I'm trying to upload a file to a SFTP site using Net::SFTP.
The problem is the Ruby process never returns. It's frozen, stuck, never-ending... I have to Ctrl-C to make it stop.
- I can connect to the ftp server in the command line using sftp.
- I've tried this code on Linux (Ubuntu) and Snow Leopard and it does the same thing.
- Installed the latest version of Net::SSH and Net::SFTP.
- From
gem list net
:net-sftp (2.0.5)
net-ssh (2.1.4)
- From
- Different combinations of hash arguments (see code below)
- Tried to call
Net::SFTP.start
instead of creating a SSH session first. - Server responds with "
SFTP protocol version 3
" when I login using a command line tool and ask for the version. - I'm running
Ruby 1.8.7 (2010-08-16 patchlevel 302) [i686-darwin10.7.0]

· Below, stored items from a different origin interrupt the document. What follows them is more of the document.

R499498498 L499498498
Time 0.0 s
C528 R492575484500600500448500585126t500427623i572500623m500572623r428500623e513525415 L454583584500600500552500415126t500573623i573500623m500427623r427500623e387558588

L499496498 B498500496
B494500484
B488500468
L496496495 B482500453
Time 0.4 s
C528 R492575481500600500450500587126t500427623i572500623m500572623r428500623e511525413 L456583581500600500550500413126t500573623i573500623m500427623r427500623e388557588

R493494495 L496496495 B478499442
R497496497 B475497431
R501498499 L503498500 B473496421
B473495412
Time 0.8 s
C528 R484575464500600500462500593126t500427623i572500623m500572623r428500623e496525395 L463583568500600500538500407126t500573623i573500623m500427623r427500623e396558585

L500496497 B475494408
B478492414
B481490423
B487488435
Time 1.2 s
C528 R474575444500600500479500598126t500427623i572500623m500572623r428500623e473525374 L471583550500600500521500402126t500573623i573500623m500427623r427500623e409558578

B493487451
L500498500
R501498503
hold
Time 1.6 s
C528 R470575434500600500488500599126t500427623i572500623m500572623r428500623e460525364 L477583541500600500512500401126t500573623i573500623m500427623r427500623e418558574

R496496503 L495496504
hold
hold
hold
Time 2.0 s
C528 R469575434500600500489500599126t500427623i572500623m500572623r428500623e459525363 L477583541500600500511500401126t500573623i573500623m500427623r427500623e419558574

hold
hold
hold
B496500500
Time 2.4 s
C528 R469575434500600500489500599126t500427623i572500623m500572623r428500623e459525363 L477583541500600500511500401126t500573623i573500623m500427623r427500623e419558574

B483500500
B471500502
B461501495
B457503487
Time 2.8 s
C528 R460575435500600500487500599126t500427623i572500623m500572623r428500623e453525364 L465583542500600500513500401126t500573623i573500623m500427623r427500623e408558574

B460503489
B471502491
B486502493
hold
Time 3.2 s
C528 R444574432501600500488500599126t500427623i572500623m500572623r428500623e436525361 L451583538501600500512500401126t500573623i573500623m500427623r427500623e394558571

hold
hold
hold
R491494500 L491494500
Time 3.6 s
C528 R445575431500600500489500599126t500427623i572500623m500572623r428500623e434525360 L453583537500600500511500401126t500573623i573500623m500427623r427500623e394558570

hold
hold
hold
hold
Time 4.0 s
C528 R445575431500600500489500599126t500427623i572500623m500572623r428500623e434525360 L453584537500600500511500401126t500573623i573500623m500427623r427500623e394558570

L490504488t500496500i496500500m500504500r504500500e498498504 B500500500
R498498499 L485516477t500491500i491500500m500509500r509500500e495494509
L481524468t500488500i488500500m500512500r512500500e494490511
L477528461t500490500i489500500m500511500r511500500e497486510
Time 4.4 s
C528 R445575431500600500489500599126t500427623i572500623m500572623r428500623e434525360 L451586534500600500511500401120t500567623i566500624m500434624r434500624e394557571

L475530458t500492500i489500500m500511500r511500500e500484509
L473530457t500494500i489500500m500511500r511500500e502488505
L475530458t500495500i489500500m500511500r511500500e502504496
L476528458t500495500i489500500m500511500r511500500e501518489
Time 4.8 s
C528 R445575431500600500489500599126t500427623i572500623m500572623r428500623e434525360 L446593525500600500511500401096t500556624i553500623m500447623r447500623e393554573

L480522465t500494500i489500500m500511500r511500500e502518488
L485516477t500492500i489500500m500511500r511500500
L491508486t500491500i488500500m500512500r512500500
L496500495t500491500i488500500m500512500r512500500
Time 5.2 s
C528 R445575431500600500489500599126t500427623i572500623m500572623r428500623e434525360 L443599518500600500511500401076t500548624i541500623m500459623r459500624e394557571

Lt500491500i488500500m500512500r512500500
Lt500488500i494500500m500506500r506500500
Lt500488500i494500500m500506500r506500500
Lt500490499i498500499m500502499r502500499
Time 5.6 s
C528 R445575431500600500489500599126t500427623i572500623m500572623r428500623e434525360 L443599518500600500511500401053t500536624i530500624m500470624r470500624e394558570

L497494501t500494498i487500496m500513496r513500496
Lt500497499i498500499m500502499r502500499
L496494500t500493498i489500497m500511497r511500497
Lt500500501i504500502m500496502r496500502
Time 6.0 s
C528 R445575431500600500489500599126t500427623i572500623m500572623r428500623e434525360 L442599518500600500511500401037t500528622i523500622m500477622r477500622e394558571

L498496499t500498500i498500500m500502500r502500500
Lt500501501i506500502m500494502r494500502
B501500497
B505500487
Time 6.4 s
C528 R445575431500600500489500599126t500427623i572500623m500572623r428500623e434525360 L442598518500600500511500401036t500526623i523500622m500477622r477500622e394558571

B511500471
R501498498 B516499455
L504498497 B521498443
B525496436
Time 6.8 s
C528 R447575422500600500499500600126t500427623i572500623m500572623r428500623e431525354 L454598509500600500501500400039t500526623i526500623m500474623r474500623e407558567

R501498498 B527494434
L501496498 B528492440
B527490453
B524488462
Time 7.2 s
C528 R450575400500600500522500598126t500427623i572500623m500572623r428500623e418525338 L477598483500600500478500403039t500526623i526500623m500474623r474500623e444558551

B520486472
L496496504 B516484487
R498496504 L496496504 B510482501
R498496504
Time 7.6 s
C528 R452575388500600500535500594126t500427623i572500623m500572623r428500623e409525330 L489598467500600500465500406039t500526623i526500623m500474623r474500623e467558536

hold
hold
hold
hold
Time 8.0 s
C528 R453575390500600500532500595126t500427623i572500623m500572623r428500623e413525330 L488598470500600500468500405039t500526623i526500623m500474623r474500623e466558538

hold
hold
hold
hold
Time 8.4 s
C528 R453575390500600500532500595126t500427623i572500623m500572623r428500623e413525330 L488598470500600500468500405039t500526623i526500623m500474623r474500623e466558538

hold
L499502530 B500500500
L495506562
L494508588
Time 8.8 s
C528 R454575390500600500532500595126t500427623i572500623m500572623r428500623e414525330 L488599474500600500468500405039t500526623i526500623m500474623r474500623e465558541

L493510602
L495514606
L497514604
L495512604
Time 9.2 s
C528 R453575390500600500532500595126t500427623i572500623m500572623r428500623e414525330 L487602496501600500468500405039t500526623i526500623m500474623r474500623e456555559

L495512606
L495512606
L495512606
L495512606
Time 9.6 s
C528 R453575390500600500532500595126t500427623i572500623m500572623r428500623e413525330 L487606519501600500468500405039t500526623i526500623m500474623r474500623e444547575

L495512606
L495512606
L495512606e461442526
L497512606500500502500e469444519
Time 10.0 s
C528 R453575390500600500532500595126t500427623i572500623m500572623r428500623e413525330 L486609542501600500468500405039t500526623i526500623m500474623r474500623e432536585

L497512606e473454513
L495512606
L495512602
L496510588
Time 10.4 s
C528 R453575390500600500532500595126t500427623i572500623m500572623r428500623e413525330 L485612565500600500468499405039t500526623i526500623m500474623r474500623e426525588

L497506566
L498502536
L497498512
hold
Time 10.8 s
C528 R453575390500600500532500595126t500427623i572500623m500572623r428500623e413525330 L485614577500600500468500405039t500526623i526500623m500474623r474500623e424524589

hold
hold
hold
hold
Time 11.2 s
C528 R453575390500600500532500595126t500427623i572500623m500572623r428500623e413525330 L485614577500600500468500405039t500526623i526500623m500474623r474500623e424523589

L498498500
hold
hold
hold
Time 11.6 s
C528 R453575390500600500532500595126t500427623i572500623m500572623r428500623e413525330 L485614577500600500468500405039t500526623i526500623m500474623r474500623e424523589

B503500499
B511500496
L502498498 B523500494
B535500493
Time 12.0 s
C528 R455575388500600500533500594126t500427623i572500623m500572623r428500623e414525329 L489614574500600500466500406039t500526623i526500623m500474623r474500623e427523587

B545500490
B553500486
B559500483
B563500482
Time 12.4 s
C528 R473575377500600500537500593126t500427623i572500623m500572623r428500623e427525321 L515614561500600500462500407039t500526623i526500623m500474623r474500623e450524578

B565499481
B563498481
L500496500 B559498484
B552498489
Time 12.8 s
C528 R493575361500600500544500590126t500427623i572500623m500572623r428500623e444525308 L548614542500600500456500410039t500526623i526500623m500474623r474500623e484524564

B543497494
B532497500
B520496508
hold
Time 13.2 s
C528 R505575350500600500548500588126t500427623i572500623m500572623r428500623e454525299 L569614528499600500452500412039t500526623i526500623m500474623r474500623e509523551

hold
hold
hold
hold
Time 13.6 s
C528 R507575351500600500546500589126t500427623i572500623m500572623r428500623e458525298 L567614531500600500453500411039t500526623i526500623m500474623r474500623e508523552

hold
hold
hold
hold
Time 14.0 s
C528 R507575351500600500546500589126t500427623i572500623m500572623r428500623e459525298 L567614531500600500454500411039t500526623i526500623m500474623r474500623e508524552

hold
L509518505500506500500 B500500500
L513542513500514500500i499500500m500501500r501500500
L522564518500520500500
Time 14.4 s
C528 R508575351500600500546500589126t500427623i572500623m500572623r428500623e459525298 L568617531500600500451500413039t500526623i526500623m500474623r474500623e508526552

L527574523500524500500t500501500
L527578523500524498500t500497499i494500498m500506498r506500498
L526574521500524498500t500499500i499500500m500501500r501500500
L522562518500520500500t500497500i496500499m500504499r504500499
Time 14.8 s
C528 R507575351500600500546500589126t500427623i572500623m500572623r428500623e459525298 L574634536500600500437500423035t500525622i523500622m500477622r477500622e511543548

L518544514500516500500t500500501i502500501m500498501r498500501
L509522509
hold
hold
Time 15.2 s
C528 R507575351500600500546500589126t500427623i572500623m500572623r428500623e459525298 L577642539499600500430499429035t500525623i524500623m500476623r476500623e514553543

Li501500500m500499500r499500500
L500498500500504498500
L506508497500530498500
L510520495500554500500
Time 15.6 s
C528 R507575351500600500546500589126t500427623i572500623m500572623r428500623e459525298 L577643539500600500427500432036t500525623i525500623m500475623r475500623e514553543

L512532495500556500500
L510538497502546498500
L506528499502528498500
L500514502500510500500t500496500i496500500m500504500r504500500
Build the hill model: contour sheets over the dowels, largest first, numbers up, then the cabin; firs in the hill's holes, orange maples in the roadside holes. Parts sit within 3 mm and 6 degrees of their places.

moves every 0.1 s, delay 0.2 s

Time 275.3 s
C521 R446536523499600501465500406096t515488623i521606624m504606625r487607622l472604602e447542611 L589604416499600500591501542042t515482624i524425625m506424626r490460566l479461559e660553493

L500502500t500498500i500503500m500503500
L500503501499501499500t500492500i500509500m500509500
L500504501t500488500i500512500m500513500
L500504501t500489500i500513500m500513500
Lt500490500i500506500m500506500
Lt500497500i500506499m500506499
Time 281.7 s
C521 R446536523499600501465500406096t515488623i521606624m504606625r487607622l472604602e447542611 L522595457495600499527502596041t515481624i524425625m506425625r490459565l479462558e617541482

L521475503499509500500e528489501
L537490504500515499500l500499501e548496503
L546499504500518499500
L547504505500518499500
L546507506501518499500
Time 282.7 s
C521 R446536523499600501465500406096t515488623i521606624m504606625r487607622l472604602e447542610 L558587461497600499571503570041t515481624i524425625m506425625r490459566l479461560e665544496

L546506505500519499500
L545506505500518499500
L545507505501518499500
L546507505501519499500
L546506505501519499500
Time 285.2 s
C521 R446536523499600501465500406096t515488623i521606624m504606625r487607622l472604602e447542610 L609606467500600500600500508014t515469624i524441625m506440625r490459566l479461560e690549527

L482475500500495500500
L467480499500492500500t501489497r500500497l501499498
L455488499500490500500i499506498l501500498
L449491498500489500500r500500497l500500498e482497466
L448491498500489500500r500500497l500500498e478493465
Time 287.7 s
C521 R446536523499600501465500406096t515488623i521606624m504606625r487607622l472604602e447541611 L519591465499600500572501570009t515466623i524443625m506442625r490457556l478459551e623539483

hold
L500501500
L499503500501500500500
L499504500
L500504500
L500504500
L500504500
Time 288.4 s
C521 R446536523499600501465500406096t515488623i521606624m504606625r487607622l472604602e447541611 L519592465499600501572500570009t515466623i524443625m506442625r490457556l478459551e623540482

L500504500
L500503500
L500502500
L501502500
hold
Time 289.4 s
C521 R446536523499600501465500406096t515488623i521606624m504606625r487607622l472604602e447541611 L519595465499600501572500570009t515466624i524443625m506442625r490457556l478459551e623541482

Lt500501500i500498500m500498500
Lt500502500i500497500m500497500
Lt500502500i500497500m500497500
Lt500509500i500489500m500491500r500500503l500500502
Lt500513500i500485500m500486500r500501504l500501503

Debug output from :verbose
(last couple of lines):
D, [2011-07-29T17:30:52.692192 #19399] DEBUG -- tcpsocket[80c06478]: read 36 bytes
D, [2011-07-29T17:30:52.692609 #19399] DEBUG -- tcpsocket[80c06478]: received packet nr 7 type 99 len 12
I, [2011-07-29T17:30:52.692751 #19399] INFO -- net.ssh.connection.session[80bd5da0]: channel_success: 0
D, [2011-07-29T17:30:52.692817 #19399] DEBUG -- net.sftp.session[80bd5c24]: sftp subsystem successfully started
D, [2011-07-29T17:30:52.693625 #19399] DEBUG -- tcpsocket[80c06478]: queueing packet nr 8 type 94 len 28
D, [2011-07-29T17:30:52.693834 #19399] DEBUG -- tcpsocket[80c06478]: sent 52 bytes
Sample code:
require 'rubygems'
require 'net/sftp'
FTP = "someftpsite"
FTP_USER_NAME = "user"
FTP_PASSWORD = "password"
hash = {:password => FTP_PASSWORD, :verbose => :debug, :keys=>[""],:auth_methods => ["password"], :timeout => 5, :port=>22}
begin
Net::SSH.start(FTP,FTP_USER_NAME, hash) do |test|
test.sftp.upload!("localfile","remotefile")
end
rescue Exception => err
puts "error:#{err.inspect}"
end
Edit: 8/22/2011
This seems to be related to the interactiveness of the SFTP server. I solved this by creating a shell script using expect and shelling out from Ruby to run the file. The shell script is created at run time. This seems really hackish, but it's the only way I've been able to make it work using Ruby. If anyone else has a suggestion, I would love to find a better way to do this.